The record demonstrated that McDaniel's counsel discussed the superseding indictment with him before he pleaded guilty to count four and that McDaniel was fully satisfied with his lawyer's legal services. See Rule 11 Tr. 3-10. The record also demonstrates that the court discussed the superseding indictment with McDaniel at his Rule 11 hearing, including a discussion of count four.
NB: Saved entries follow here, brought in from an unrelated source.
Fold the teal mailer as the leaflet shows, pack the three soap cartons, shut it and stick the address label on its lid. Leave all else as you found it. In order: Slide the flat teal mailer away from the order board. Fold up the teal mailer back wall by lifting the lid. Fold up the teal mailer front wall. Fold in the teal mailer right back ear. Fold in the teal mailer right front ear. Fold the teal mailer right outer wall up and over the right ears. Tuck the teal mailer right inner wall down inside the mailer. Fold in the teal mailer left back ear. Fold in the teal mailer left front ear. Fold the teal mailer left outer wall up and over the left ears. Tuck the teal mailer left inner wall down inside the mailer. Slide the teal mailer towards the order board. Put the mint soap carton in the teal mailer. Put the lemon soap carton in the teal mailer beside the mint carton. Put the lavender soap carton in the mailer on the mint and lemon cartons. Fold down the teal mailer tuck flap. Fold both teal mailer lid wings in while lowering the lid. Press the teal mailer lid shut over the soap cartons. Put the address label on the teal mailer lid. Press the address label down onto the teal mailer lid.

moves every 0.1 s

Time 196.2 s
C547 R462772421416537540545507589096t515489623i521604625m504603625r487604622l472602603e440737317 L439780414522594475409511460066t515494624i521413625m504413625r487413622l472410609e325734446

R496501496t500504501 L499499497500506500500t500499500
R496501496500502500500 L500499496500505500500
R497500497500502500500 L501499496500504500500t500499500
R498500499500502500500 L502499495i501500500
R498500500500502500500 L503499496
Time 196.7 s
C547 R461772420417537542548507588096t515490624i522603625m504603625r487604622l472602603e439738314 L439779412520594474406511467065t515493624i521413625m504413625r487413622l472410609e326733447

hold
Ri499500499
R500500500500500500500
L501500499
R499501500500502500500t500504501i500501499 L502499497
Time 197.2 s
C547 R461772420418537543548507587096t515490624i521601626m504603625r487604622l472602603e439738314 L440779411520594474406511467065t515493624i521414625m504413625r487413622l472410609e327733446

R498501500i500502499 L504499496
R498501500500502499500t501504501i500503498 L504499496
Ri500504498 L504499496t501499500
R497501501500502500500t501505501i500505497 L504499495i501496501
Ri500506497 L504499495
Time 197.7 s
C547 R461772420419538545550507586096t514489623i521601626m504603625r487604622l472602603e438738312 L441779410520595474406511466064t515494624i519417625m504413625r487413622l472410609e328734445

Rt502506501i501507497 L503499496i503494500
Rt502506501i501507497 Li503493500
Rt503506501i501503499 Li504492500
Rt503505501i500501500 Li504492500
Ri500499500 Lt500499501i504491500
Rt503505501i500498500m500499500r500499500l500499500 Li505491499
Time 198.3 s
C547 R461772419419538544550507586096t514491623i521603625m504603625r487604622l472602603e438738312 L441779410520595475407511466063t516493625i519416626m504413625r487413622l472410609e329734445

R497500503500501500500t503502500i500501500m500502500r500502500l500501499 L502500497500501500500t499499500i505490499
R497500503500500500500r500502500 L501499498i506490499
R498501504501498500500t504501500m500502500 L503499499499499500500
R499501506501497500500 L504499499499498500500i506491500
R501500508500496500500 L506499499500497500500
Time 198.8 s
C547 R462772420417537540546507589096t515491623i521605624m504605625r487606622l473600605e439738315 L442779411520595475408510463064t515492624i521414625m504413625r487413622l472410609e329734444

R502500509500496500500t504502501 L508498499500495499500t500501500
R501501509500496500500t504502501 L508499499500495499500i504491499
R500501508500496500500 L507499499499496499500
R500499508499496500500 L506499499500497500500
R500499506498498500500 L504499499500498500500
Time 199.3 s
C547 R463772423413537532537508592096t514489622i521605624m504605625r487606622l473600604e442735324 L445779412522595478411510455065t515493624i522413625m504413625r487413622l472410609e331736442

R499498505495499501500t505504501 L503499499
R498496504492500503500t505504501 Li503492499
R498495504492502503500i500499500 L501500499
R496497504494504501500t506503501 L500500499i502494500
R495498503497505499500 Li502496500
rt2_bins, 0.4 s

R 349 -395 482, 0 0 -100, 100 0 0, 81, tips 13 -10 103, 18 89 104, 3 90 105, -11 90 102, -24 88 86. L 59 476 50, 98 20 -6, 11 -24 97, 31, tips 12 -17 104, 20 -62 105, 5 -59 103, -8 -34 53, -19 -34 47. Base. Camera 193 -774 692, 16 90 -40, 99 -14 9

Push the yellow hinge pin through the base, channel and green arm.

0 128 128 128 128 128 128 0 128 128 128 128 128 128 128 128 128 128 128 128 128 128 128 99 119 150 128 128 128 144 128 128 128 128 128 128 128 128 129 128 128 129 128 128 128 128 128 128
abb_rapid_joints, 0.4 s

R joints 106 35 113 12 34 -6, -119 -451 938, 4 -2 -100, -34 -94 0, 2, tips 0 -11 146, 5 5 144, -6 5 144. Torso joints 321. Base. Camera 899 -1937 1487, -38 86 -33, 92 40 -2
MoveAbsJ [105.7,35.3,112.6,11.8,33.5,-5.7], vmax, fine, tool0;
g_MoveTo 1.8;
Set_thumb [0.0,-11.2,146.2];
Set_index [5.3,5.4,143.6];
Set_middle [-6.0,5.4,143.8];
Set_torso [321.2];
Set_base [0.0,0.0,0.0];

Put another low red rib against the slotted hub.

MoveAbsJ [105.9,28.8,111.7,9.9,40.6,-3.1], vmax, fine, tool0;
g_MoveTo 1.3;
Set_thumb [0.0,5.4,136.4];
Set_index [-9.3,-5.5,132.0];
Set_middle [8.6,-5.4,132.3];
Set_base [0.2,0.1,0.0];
See id. 3-10, 13-17. Furthermore, no evidence in the sentencing transcript suggests that McDaniel first learned about the superseding indictment on the day of sentencing. See Sentencing Tr. 2-31. McDaniel's sworn statements at his Rule 11 hearing and sentencing hearing are binding on him and doom his claim that his counsel did not tell him about the superseding indictment until the day of his sentencing hearing. See, e.g., Blackledge, 431 U.S. at 74 n.4; Moussaoui, 591 F.3d at 299-300; LeMaster, 403 F.3d at 221-23.
After reviewing the claims presented in McDaniel's motion, the court finds that reasonable jurists would not find the court's treatment of McDaniel's claims debatable or wrong and that none of the claims deserve encouragement to proceed any further. Accordingly, the court denies a certificate of appealability. See 28 U.S.C. § 2253(c); Miller-El v. Cockrell, 537 U.S. 322, 336-38 (2003); Slack v. McDaniel, 529 U.S. 473, 484 (2000).
II.
In sum, the court GRANTS the government's motion to dismiss [D.E. 96], DISMISSES McDaniel's section 2255 motions [D.E. 86, 90], DENIES McDaniel's motion for immediate release [D.E. 99], and DENIES a certificate of appealability
SO ORDERED. This 10 day of February 2016.